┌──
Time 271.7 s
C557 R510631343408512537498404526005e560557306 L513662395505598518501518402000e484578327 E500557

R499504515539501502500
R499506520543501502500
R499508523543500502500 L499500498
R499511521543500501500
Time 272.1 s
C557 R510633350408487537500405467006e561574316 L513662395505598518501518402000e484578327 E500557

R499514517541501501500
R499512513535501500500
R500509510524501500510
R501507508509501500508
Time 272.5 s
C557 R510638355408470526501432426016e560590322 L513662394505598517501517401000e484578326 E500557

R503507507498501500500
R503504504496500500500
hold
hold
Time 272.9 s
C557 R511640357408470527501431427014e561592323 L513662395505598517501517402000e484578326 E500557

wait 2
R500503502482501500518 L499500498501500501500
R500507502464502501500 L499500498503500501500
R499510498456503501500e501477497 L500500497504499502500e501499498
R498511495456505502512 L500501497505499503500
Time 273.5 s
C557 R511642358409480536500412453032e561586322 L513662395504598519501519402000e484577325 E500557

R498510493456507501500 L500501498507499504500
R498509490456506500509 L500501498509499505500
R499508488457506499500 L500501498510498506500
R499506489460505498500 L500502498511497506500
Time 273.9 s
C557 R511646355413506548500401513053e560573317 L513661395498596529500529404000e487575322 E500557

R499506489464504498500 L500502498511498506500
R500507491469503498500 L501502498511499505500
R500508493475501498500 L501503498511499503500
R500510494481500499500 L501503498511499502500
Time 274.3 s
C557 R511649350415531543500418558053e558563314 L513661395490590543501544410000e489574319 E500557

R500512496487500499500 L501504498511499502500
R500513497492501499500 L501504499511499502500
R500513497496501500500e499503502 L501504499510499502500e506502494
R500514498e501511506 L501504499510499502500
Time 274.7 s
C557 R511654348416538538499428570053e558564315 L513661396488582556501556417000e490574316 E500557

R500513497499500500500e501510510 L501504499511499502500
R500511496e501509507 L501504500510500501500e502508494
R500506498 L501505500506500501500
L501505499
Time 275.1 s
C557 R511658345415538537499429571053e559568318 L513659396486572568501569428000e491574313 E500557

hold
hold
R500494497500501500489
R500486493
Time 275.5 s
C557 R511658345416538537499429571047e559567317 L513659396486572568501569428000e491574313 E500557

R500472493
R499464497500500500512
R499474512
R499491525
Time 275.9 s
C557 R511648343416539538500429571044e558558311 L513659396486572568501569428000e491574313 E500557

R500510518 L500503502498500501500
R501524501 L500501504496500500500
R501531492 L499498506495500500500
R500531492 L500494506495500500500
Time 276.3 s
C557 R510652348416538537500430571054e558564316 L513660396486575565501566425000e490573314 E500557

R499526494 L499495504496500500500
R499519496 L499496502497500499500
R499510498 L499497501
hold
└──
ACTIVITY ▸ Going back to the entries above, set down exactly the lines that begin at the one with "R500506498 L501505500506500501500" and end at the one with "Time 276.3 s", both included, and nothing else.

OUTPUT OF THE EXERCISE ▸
R500506498 L501505500506500501500
L501505499
Time 275.1 s
C557 R511658345415538537499429571053e559568318 L513659396486572568501569428000e491574313 E500557

hold
hold
R500494497500501500489
R500486493
Time 275.5 s
C557 R511658345416538537499429571047e559567317 L513659396486572568501569428000e491574313 E500557

R500472493
R499464497500500500512
R499474512
R499491525
Time 275.9 s
C557 R511648343416539538500429571044e558558311 L513659396486572568501569428000e491574313 E500557

R500510518 L500503502498500501500
R501524501 L500501504496500500500
R501531492 L499498506495500500500
R500531492 L500494506495500500500
Time 276.3 s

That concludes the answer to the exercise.